Flash! Abro a cortina num quarto de hotel em Sidney, onde tinha chegado durante a noite, e vejo a opera ao fundo. Após uma viagem noturna, em que todas as coisas que vi eram mais ou menos indistintas, esta visão matinal é a prova real e absoluta de que cheguei à Austrália.
– Uau! – Disse em voz alta.
E isto é quase tudo o que guardo na memória da minha estada em Sidney em 2001. Bom, também me lembro de levantar a mão num restaurante, algures perto do mar, para chamar o empregado e ele veio ter comigo e eu, usando o meu inglês de primeira, disse:
– The bild.
Ele fez cara de espanto:
– The what?
Então, eu desenhei no ar a escrita internacional para dizer ‘a conta’ e ele reagiu:
– Ah, the bill!
De repente, outro flash! Tenho quatro anos. Olho para as mãos e vejo o fio de cânhamo a correr entre os dedos e depois olho para o ar e vejo a joeira a sorrir para mim, metade vermelha, metade branca, e o rabo feito de tiras de pano a equilibrá-la por cima da igreja da Visitação. Estou feliz.
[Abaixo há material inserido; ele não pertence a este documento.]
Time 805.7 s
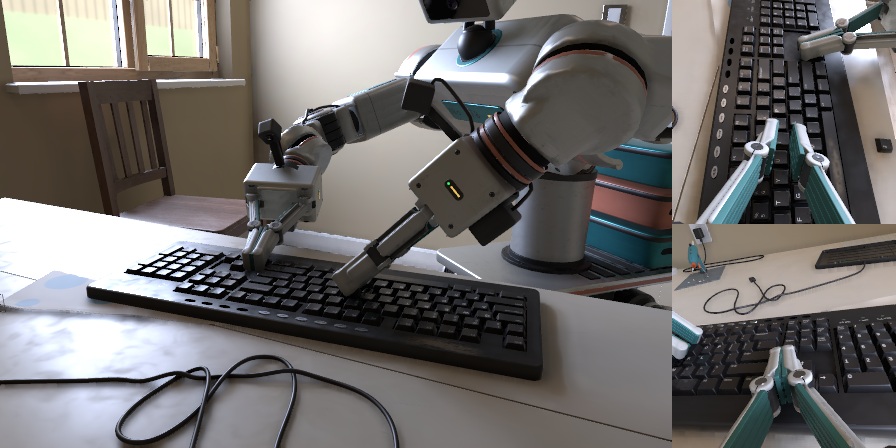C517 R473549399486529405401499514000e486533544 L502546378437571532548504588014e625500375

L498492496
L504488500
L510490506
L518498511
Mas, se calhar, esta é uma memória falsa ou então é uma memória que reúne num único momento todas as vezes em que alteei joeiras no decurso da minha infância e adolescência.
Flash!
É assim a história do meu passado.
Ou seja, tal como quanto maior a sabedoria, maior o sofrimento, também quanto mais mundo o indivíduo tem, maior é o seu esquecimento acerca dele. Da minha parte, confesso, já não recordo quase nada dos sítios por onde passei, incluindo Moçambique, onde vivi intensamente entre 2008 e 2013. Isto para não falar de pessoas, pois se as deixo de ver durante algum tempo, ou se perco o contacto com elas, num instante se transformam em vultos irreconhecíveis. Depois, vêm ter comigo e eu não sei com quem estou a falar. É estranho e confrangedor.
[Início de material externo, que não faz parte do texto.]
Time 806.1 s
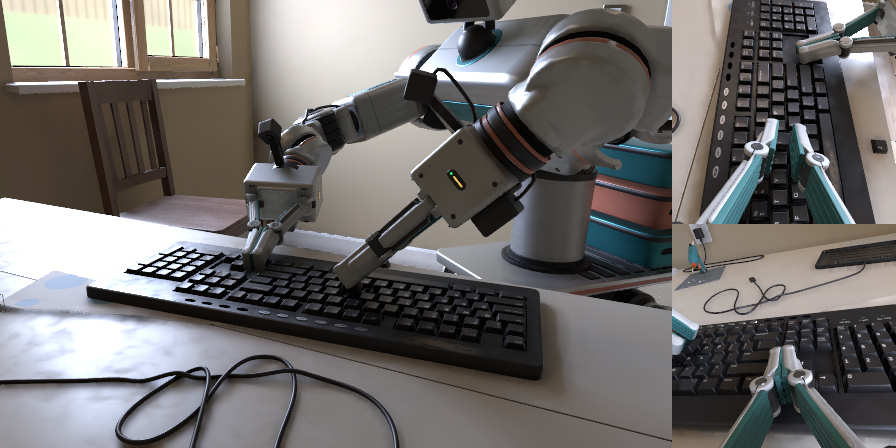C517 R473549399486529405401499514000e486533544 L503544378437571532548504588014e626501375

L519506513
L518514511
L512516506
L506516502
Não é que tenha muito mundo, mas lá esquecimento acerca dele tenho imenso. Pouco a pouco, tudo se esfuma e o que antes era uma corrente contínua de lembranças, passou a ser uma corrente intermitente de flashes. Pode ser sinal de demência precoce, pode sim senhor. Mas, acima de tudo, é uma marca indelével da condição humana – a brilhante capacidade de esquecer e com isso confundir.
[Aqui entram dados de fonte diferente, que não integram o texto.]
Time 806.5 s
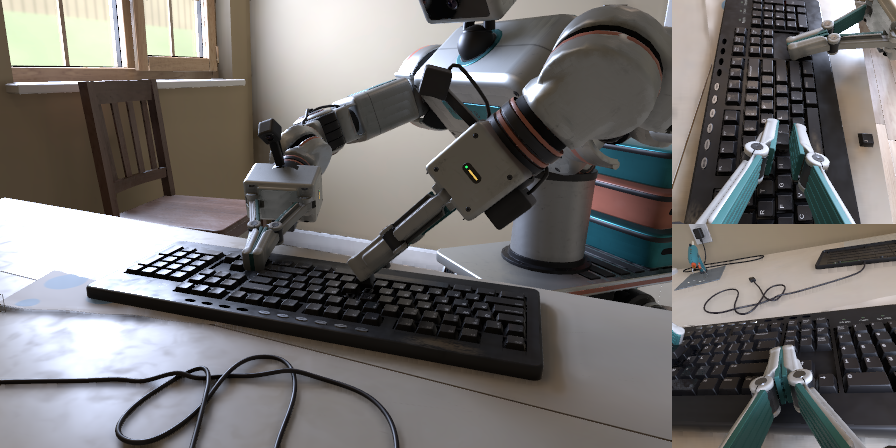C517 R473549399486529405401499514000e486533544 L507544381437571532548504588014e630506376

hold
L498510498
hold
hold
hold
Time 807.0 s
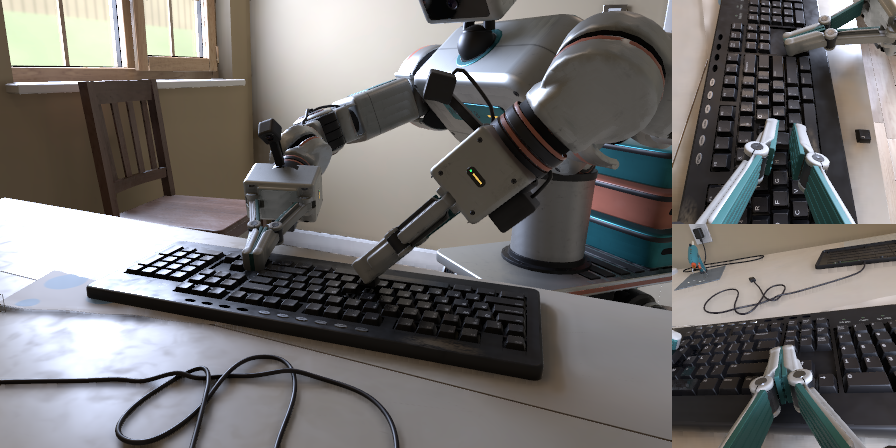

Flash! Em Bandiagara, no País Dogon, um grupo de crianças felizes e esfarrapadas cerca-me quando estou a subir para o jipe. Do meio do grupo vejo erguer-se uma mão com um envelope de bordo vermelho e azul. O miúdo não diz nada, mas eu entendo que está a pedir-me que leve a carta e a deposite no correio. É uma carta para a Suíça. Hoje sei que fui ao Mali em 2007 apenas para prestar aquele serviço postal.
Flash! E vêm os mortos do meu coração quando estavam vivos, vêm flores, amores e horrores e pedras que atirei à ribeira, vem a boémia na juventude, vem uma bebedeira de caixão à cova, vem uma certa vez na praia, vêm os diferentes locais onde trabalhei, vêm as casas onde morei, vem a tropa, Mafra e a sombra do convento, vem uma cena de sexo, vêm pessoas que conheço apenas nos sonhos e pessoas que conheço apenas na realidade, vêm os animais da minha vida, vem um pôr-do-sol no Lago Niassa, outro no Cabo Girão, vem a imagem da solidão, vem tudo e mais alguma coisa e por fim vem a escrita, a melhor forma que conheço de travar o esquecimento.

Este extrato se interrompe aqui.